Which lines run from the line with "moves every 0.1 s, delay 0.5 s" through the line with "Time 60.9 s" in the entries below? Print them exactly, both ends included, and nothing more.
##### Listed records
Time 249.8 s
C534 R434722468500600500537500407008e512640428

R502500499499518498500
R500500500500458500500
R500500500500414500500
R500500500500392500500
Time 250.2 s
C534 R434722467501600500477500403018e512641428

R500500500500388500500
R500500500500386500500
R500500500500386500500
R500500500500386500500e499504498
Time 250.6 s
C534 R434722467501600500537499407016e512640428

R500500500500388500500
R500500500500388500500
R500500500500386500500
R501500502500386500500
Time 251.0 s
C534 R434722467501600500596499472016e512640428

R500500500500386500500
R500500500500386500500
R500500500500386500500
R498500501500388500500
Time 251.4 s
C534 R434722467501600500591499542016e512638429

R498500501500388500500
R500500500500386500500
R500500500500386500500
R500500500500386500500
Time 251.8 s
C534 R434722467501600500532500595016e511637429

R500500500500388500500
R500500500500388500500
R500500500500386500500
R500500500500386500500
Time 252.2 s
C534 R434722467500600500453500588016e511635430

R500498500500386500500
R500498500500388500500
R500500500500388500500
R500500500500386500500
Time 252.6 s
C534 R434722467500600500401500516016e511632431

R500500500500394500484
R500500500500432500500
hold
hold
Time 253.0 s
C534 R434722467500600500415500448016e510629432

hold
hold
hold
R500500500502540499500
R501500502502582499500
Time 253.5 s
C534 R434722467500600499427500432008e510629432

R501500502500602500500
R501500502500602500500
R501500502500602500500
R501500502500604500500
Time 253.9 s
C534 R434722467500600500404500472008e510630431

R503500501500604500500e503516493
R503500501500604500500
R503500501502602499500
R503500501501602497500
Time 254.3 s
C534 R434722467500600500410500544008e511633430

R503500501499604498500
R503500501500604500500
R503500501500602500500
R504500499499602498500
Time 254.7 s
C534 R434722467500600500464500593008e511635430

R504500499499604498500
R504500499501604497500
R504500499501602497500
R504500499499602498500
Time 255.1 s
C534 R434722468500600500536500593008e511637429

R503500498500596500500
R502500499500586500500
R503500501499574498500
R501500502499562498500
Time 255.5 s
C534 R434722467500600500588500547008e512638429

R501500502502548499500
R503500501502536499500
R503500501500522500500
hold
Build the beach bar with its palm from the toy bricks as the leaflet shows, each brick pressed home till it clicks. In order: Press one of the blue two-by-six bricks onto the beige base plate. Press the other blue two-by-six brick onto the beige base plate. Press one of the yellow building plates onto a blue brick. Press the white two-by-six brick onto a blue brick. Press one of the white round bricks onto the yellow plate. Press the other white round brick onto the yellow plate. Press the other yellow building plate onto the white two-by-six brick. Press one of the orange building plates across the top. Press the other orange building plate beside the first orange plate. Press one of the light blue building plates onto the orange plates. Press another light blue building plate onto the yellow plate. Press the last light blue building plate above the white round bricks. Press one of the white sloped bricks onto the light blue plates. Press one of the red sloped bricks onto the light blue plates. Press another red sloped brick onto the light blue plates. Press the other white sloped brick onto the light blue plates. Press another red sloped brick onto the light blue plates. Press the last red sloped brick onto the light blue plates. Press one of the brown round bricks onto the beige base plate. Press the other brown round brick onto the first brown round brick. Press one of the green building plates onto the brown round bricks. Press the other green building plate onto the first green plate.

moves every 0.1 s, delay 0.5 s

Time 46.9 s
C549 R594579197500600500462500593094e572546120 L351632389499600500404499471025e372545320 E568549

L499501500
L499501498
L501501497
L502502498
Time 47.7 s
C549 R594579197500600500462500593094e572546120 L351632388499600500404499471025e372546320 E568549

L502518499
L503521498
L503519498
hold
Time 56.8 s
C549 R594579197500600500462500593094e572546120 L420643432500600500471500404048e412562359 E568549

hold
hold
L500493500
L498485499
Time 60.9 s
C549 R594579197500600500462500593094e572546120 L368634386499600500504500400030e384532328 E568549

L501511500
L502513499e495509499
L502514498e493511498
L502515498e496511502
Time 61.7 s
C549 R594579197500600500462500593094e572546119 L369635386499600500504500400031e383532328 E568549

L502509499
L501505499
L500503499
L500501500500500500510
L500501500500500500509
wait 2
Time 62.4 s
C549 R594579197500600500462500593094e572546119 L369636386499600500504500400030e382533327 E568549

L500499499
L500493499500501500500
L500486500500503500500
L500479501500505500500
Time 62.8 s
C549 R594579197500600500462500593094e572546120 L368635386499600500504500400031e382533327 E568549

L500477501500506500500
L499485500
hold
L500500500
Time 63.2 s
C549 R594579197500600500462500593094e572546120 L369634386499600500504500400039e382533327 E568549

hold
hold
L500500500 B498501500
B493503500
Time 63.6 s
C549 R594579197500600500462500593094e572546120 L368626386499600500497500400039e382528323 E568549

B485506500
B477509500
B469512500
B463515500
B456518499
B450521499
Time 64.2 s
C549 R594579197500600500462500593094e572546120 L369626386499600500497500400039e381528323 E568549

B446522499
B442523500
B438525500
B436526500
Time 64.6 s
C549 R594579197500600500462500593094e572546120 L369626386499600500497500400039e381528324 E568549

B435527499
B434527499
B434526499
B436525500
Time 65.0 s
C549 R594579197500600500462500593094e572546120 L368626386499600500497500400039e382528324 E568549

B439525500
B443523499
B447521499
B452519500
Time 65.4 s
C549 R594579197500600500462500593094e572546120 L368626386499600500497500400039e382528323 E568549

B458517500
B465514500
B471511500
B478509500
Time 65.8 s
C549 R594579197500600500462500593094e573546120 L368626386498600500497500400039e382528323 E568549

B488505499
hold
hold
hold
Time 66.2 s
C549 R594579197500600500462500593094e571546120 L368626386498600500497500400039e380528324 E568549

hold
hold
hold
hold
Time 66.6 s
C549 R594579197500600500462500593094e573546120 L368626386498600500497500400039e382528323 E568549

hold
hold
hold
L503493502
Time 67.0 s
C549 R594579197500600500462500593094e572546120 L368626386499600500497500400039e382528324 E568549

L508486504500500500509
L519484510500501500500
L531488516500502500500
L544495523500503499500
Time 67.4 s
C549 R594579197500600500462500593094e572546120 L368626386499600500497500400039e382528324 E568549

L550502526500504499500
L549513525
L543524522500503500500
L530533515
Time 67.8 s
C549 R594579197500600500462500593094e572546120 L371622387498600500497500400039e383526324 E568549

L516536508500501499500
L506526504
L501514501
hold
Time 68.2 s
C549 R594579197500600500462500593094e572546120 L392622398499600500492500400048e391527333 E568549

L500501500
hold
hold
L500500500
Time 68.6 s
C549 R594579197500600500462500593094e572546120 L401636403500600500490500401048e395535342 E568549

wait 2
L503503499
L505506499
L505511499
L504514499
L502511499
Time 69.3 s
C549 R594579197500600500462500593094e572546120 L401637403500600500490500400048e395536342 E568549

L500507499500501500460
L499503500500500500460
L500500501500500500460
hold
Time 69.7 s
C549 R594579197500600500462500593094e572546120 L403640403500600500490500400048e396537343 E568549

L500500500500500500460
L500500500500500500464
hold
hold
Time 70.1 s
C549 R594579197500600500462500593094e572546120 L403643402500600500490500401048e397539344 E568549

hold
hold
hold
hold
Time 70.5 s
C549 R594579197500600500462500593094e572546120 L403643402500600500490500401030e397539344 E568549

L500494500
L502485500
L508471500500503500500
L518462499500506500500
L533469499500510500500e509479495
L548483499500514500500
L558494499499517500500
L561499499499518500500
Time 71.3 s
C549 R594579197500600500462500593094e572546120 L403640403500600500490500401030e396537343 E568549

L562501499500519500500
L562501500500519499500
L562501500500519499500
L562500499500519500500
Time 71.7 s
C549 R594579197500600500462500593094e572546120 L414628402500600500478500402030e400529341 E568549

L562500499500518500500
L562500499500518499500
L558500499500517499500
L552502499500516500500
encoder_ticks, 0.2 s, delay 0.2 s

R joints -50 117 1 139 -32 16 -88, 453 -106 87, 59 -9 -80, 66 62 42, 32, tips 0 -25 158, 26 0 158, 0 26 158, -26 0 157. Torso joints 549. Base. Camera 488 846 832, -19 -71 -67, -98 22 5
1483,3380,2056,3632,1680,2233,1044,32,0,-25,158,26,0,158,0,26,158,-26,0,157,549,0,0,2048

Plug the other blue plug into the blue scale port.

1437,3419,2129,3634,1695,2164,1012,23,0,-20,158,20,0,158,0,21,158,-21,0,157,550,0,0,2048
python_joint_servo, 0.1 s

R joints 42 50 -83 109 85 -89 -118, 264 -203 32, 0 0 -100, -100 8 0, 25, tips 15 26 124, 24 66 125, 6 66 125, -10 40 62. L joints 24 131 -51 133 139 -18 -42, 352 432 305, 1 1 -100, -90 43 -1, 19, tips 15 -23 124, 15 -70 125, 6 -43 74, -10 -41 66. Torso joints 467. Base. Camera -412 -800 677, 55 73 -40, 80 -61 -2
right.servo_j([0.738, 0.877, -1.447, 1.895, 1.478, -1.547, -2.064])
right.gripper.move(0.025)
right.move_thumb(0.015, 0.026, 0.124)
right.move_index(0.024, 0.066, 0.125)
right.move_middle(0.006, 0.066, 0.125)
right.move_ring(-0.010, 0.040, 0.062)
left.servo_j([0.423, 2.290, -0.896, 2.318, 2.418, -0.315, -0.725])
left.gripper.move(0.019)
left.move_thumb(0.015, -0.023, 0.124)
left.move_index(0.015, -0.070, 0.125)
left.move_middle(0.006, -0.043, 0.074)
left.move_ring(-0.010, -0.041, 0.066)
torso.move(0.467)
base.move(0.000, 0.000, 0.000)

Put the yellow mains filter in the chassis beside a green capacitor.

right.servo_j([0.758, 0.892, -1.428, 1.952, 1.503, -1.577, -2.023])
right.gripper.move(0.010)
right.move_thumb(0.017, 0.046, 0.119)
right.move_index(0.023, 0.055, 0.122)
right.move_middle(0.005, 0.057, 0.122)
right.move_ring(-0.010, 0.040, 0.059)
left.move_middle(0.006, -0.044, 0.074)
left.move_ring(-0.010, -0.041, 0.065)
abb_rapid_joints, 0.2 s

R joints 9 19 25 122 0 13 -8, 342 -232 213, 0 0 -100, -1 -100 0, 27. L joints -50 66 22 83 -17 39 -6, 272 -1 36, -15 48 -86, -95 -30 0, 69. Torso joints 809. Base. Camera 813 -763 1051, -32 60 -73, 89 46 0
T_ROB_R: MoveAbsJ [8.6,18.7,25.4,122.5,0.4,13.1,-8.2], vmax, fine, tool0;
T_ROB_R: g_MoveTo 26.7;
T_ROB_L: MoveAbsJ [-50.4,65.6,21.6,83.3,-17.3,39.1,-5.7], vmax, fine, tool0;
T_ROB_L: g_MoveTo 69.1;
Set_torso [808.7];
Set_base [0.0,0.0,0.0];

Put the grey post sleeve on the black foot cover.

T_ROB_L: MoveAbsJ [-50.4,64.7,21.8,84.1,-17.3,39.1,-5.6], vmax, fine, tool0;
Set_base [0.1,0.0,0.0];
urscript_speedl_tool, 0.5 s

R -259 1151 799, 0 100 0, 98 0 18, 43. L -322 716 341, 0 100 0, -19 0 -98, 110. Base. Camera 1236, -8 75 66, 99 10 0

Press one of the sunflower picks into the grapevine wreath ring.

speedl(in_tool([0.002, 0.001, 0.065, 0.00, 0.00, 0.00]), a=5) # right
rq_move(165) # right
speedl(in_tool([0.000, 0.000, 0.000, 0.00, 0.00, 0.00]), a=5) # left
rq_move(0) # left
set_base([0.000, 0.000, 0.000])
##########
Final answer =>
moves every 0.1 s, delay 0.5 s

Time 46.9 s
C549 R594579197500600500462500593094e572546120 L351632389499600500404499471025e372545320 E568549

L499501500
L499501498
L501501497
L502502498
Time 47.7 s
C549 R594579197500600500462500593094e572546120 L351632388499600500404499471025e372546320 E568549

L502518499
L503521498
L503519498
hold
Time 56.8 s
C549 R594579197500600500462500593094e572546120 L420643432500600500471500404048e412562359 E568549

hold
hold
L500493500
L498485499
Time 60.9 s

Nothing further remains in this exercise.